Suara.com - Pada tanggal 7-8 September 2019 lalu, acara Jak-Japan Matsuri telah digelar di Plaza Tenggara Senayan. Acara ini merupakan festival persahabatan antara Indonesia dan Jepang.
Sesuai namanya, matsuri memang berarti festival ala Jepang. Hal ini membuat Jak Japan Matsuri tidak bisa dipisahkan dari aspek-aspek budaya dalam festival Jepang.
Salah satu aspek tersebut adalah mikoshi, atau tandu berukuran besar yang diarak di festival.
Dalam Jak Japan Matsuri kemarin, ada beberapa mikoshi yang diarak dan sukses menarik atensi para pengunjung. Bahkan, menurut akun Instagram @jktjapanmatsuri, pengunjung pun bisa turut serta menjadi bagian dari iring-iringan.
Baca Juga: Ada-ada Saja, Kitkat Jepang Rilis Varian yang Terinspirasi Rasa Pelabuhan
Namun, apa sebenarnya mikoshi dan apa fungsinya dalam festival ala Jepang?
Dirangkum Suara.com dari berbagai sumber, mikoshi merupakan tandu yang memiliki nilai religi atau biasa juga diartikan kuil Shinto portabel. Kata "koshi" dalam "mikoshi" juga berarti tandu.
Mikoshi merupakan bagian penting dari festival di Jepang, dan siapa pun yang bertugas mengaraknya akan mendapat kehormatan besar. Hal ini karena mikoshi dipercaya sebagai kendaraan untuk mengangkut dewa dari kuil.
Sebagai kuil portabel, mikoshi juga biasanya dibangun menyerupai miniatur kuil yang bersangkutan. Mulai dari atap, dinding, hingga pilar-pilarnya akan dibuat serupa. Bahkan, ada pula mikoshi yang dihiasi phoenix emas.
Mikoshi juga biasanya memiliki 2, 4, hingga 6 tiang. Tiang-tiang inilah yang nantinya akan digunakan untuk membawa mikoshi di bahu. Tak main-main, berat mikoshi dapat mencapai lebih dari 1 ton.
Baca Juga: Mengenal Lebih Dekat Budaya Jepang di Jak-Japan Matsuri 2019
Saat mengangkut mikoshi, warga Jepang juga punya kebiasaan untuk berteriak sembari mengguncangkan atau menggoyangkan mikoshi.
Hal ini bukan tanpa alasan. Warga Jepang biasanya menggoyangkan mikoshi sebagai undangan agar para dewa ikut bersenang-senang di festival.
Di sisi lain, mikoshi juga akan diguncangkan saat melewati jalanan atau toko. Sebelum diguncangkan, para pengarak akan berteriak "Fure! Fure!" yang berarti "guncangkan!". Aksi ini dilakukan agar para dewa memberkahi daerah yang dilewati mikoshi tersebut.

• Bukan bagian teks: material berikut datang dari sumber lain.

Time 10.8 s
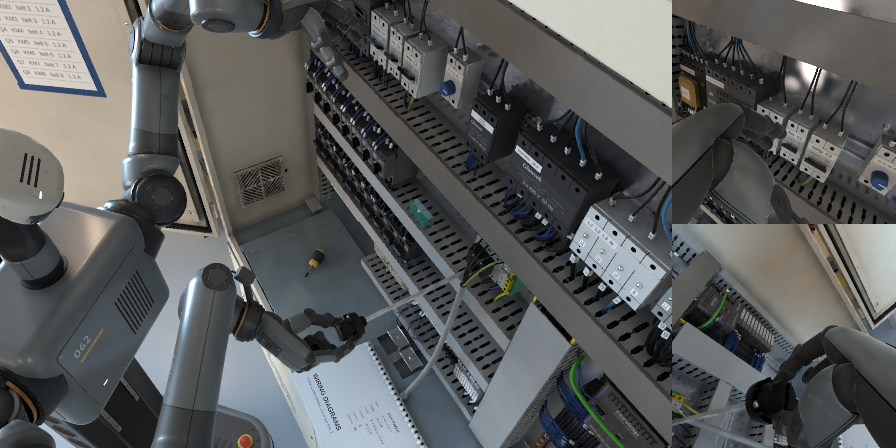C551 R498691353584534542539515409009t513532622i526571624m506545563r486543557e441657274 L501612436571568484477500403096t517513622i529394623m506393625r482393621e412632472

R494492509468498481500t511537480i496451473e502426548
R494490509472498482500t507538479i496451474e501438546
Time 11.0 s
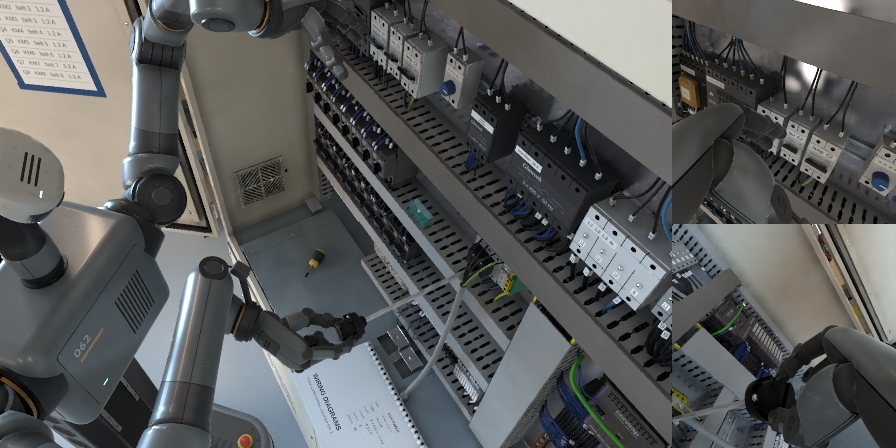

Frasa "Wasshoi, wasshoi!" atau "Esa, hoisa, Esa, hoisa" juga kerap terdengar diteriakkan saat mengarak mikoshi. Kedua frasa ini membantu para pengarak untuk menjaga ritme dan membawa atmosfer bersemangat.
Prosesi mikoshi kadang juga diiringi tabuhan drum Jepang dan instrumen musik lainnya sehingga suasana matsuri atau festival akan lebih terasa.
Travelers tertarik melihat mikoshi secara langsung?